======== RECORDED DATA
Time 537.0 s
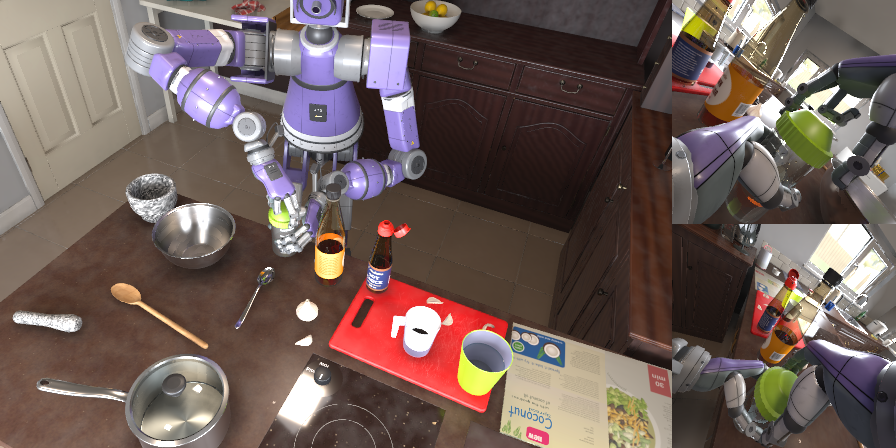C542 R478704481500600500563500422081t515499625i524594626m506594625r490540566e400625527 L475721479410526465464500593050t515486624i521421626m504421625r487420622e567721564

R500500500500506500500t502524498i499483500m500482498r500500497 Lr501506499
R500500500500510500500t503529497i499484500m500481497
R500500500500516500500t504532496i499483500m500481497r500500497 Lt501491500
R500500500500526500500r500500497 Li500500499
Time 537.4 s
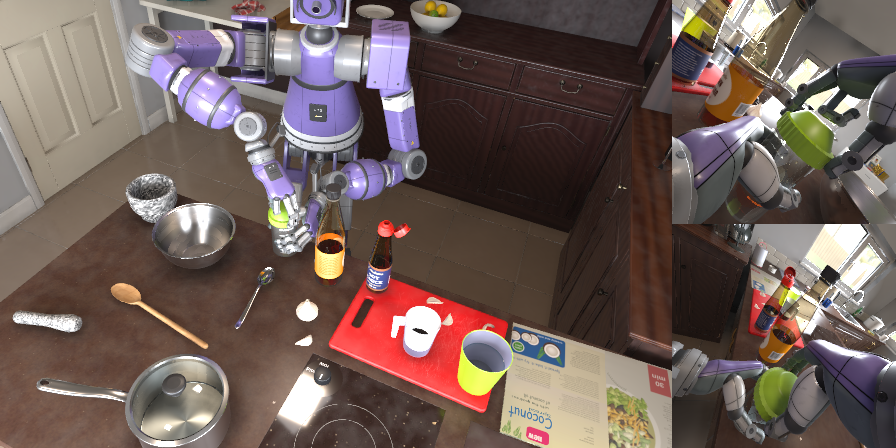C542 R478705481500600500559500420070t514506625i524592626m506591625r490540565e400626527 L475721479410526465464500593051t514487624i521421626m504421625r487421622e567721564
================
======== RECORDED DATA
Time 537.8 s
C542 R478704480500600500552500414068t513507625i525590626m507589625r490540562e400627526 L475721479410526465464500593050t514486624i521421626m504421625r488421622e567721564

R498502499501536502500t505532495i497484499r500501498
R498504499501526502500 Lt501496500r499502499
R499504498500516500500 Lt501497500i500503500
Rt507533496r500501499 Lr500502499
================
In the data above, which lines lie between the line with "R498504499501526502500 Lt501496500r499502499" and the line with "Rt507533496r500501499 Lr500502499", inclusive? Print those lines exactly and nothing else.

R498504499501526502500 Lt501496500r499502499
R499504498500516500500 Lt501497500i500503500
Rt507533496r500501499 Lr500502499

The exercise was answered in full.